Thursday, February 7, 2013

My Rainbow Baby

To My Rainbow Baby,

Tomorrow we meet.  The road leading up to your birth has been a long and bumpy ride.  I am calling you my rainbow baby because you are bringing beauty back to our lives after a terrible storm.  One day you and your big sister Claire will learn about your brother Christian and how he watches over all of us from Heaven.  Your daddy, Claire and I spent the anniversary of Christian's passing together snuggled up on the couch.  We laughed, we cried, we remembered.  This journey with you has been quite a roller coaster of emotions and I have held my breath for almost 38 weeks.   What a beautiful day tomorrow will be, your birthday.  There is no question that you will be intensely loved.  We can thank your big brother Christian for showing us just how precious life is and how we should never take any second we have to spend together for granted.  Claire and I have been planning all sorts of fun things to do with you.  She has been waiting for you for what seems like an eternity in a 3 year old's world.  She is going to be a wonderful big sister.  Claire is such a loving and caring soul and I know she will protect you always.  Everyone is looking forward to meeting you.  You and Claire will also be getting a new cousin, who will make his or her entrance into the world in the next week or so.  I know you two will be great friends.  You have the best daddy who has helped your mommy get through 14 months of pregnancy and probably the worst heartache she has ever felt.  He is strong, caring, and loves us all very much…he can't wait to meet you.  My wish for you is that I can teach you how important it is to be kind and loving to those around you and to have an appreciation for how beautiful life can be even when there are times of despair.  I hope that you will read this blog one day and know that in a sense you have saved our lives.  We will always be sad for your brother and we will always miss him, but I know God is redeeming our loss of Christian through you.  We love you.

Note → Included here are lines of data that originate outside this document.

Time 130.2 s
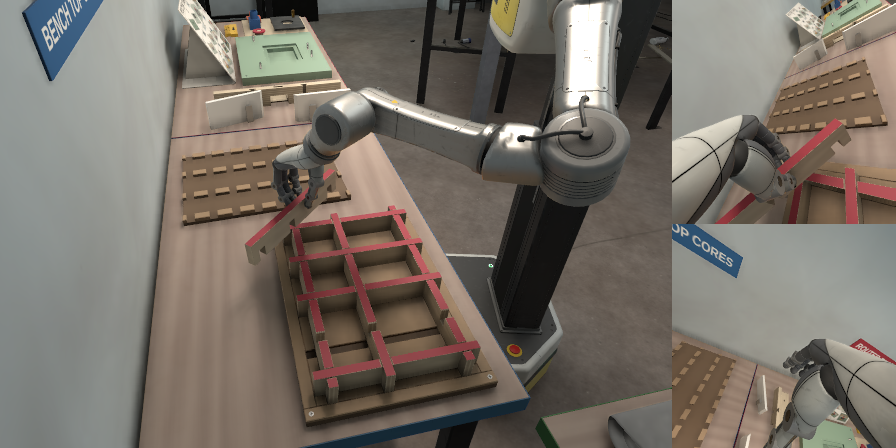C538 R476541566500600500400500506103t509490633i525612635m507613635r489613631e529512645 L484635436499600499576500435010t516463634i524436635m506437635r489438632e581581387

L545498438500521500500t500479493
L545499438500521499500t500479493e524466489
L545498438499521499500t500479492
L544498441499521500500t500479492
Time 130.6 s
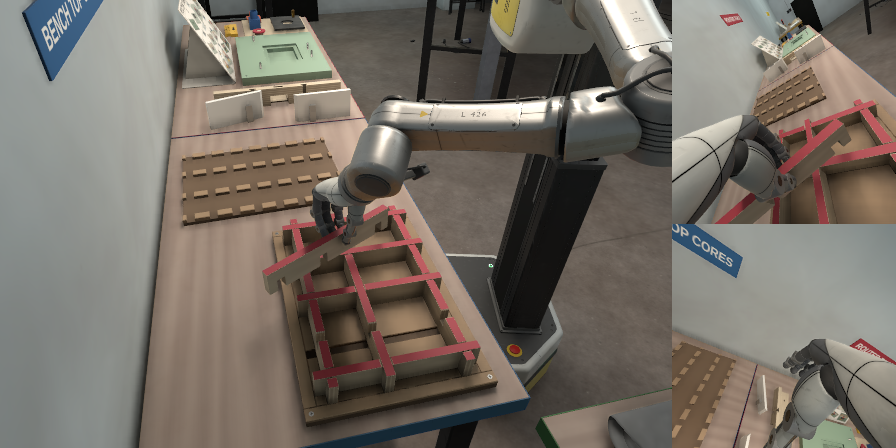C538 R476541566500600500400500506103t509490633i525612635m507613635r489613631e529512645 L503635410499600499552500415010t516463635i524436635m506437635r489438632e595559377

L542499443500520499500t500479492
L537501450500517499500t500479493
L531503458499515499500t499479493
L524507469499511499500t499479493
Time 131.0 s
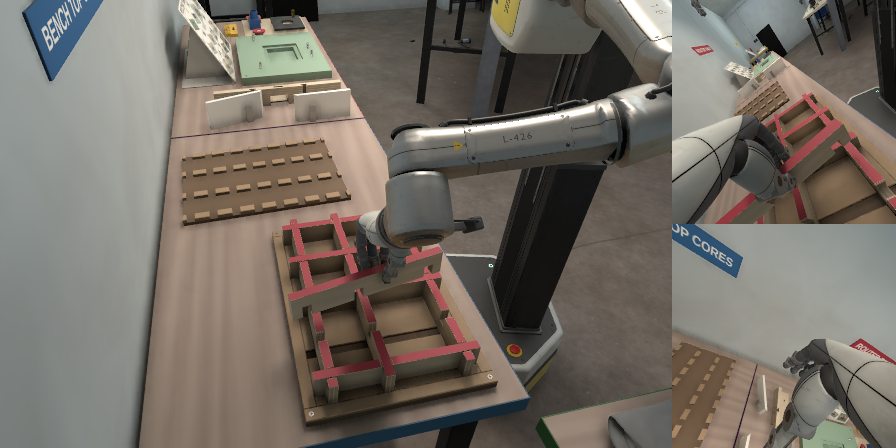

It makes me extrememly nervous to even call our baby a rainbow baby when he/she hasn't been born yet. But we are trying to put our faith in God. I also still struggle with being totally open and vulnerable on here and sharing my heart. This blog is a love letter to my family and children, so I want to document all that I can.
 
I also feel that if no one ever blogged about infertility or infant loss and their struggles, I wouldn't be where I am today. I'm grateful to those who opened up and shared their story with me and made me feel less alone this past year, so that is why I have done the same.